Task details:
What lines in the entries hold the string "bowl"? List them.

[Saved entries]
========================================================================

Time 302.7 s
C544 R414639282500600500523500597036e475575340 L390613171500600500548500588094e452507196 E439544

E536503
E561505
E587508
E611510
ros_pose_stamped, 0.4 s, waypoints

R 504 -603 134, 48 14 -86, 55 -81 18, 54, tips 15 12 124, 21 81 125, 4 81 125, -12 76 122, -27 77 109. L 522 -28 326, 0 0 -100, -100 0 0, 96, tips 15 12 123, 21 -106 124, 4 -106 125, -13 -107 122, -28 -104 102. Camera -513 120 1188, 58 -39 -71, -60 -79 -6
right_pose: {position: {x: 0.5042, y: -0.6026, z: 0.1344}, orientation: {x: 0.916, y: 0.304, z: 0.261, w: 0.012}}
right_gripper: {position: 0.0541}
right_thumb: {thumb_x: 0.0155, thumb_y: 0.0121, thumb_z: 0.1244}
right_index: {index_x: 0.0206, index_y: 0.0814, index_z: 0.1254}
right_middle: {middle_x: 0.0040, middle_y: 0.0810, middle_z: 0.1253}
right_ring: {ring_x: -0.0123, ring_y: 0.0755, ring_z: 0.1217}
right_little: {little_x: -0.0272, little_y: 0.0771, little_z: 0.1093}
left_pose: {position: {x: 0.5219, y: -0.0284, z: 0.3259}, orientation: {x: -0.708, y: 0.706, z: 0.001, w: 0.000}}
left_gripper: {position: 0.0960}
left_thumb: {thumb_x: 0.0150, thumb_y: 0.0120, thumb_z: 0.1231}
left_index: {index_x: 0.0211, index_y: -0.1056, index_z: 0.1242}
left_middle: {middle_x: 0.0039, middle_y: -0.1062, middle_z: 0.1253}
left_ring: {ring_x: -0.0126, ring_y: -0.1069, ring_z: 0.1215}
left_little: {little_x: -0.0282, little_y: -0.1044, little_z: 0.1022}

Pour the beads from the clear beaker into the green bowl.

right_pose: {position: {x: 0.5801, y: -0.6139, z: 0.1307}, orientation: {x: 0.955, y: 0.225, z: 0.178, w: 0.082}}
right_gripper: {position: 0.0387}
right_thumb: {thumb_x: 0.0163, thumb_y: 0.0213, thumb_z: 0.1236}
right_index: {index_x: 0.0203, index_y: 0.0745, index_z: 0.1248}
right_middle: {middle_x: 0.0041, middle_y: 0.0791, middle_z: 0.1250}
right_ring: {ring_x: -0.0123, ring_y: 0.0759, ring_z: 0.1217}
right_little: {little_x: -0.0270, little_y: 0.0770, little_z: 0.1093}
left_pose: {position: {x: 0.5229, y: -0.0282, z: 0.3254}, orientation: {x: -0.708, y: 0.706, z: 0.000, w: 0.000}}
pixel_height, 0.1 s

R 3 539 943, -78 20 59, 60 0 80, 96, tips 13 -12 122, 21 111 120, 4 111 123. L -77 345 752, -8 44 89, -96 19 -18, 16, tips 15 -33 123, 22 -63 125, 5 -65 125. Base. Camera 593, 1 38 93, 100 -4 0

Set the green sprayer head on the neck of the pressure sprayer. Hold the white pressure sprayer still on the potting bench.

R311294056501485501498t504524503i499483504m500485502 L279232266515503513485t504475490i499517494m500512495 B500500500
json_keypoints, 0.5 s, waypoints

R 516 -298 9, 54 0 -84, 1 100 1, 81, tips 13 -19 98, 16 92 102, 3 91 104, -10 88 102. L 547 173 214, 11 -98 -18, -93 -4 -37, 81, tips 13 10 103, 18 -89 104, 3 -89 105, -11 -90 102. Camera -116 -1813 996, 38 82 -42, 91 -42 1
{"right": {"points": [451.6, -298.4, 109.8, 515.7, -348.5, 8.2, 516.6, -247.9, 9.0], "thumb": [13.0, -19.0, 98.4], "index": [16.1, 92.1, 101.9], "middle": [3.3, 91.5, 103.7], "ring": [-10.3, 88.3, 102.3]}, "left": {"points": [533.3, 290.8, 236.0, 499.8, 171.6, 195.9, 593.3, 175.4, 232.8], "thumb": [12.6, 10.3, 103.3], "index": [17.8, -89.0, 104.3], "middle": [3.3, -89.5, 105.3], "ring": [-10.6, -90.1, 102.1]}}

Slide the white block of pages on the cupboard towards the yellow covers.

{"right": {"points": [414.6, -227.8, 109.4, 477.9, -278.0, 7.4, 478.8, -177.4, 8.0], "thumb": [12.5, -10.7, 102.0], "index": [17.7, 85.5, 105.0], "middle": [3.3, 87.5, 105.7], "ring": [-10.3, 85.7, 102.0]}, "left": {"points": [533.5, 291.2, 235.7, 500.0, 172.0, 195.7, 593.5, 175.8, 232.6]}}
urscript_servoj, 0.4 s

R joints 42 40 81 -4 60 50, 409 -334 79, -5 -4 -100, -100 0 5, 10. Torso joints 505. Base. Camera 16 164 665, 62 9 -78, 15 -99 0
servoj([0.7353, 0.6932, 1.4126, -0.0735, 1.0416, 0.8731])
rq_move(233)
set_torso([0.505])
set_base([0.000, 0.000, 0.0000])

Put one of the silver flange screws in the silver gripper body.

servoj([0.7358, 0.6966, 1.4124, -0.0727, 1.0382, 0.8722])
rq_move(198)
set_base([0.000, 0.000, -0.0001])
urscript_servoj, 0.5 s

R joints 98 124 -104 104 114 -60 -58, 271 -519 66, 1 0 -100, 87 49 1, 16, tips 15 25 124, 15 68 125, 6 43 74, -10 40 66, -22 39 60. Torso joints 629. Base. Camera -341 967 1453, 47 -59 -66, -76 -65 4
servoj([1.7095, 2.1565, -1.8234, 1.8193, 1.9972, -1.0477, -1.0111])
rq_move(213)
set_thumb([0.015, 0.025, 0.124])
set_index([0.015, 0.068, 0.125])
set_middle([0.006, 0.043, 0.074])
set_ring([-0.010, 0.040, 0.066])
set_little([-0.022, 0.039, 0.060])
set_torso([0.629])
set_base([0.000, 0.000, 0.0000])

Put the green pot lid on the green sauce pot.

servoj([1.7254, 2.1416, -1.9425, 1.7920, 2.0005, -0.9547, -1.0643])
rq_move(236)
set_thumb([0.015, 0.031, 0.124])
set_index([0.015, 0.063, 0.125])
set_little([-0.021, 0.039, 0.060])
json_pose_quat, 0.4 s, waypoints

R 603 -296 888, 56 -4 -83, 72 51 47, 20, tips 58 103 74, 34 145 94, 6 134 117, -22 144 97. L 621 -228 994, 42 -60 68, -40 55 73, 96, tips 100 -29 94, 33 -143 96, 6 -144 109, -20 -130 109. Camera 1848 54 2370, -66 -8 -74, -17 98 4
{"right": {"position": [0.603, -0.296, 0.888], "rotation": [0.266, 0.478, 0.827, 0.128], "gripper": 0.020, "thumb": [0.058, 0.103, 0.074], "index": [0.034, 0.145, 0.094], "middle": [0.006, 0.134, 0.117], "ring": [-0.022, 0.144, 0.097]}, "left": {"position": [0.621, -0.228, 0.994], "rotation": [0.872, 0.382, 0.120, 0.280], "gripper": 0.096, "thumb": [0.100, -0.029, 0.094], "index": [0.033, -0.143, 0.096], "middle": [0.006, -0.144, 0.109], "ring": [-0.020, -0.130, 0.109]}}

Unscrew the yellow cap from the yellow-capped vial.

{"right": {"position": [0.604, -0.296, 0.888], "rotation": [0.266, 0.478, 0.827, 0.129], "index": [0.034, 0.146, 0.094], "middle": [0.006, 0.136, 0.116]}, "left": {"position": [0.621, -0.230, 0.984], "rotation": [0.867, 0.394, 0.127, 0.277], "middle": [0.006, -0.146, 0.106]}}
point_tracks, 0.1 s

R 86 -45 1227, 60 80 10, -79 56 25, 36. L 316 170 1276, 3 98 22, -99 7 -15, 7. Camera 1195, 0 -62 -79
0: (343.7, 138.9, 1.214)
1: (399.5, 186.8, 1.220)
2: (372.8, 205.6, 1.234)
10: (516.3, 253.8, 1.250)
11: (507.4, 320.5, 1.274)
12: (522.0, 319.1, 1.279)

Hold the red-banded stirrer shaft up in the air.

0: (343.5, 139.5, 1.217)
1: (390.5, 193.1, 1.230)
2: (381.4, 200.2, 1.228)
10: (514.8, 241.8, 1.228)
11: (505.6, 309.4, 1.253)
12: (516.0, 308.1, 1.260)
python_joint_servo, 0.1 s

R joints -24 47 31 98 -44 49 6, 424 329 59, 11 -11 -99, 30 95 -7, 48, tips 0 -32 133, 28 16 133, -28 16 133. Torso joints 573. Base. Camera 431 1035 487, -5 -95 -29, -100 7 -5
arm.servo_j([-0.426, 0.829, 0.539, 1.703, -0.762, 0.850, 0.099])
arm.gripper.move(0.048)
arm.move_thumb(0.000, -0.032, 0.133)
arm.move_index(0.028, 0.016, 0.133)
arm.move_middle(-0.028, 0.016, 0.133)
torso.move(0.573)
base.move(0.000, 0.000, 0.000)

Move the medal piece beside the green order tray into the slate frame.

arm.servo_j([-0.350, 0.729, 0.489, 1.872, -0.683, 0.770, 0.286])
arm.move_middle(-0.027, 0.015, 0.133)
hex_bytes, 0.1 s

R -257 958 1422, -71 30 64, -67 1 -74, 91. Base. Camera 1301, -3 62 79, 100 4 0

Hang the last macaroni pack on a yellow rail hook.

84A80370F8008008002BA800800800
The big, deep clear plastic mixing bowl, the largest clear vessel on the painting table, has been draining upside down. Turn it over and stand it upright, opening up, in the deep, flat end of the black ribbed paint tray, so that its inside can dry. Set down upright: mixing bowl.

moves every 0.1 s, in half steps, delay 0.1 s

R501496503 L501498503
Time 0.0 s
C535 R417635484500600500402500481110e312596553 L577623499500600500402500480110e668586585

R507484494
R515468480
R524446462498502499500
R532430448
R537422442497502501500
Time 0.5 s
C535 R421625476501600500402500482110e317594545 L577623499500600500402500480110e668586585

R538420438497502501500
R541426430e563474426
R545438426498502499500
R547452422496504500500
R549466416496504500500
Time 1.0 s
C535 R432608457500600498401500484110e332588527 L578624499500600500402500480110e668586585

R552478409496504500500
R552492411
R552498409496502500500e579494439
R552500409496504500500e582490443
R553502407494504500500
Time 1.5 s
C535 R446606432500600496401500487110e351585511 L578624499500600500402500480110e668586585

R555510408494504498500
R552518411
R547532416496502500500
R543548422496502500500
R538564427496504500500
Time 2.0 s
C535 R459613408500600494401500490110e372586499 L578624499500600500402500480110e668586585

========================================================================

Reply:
Pour the beads from the clear beaker into the green bowl.
The big, deep clear plastic mixing bowl, the largest clear vessel on the painting table, has been draining upside down. Turn it over and stand it upright, opening up, in the deep, flat end of the black ribbed paint tray, so that its inside can dry. Set down upright: mixing bowl.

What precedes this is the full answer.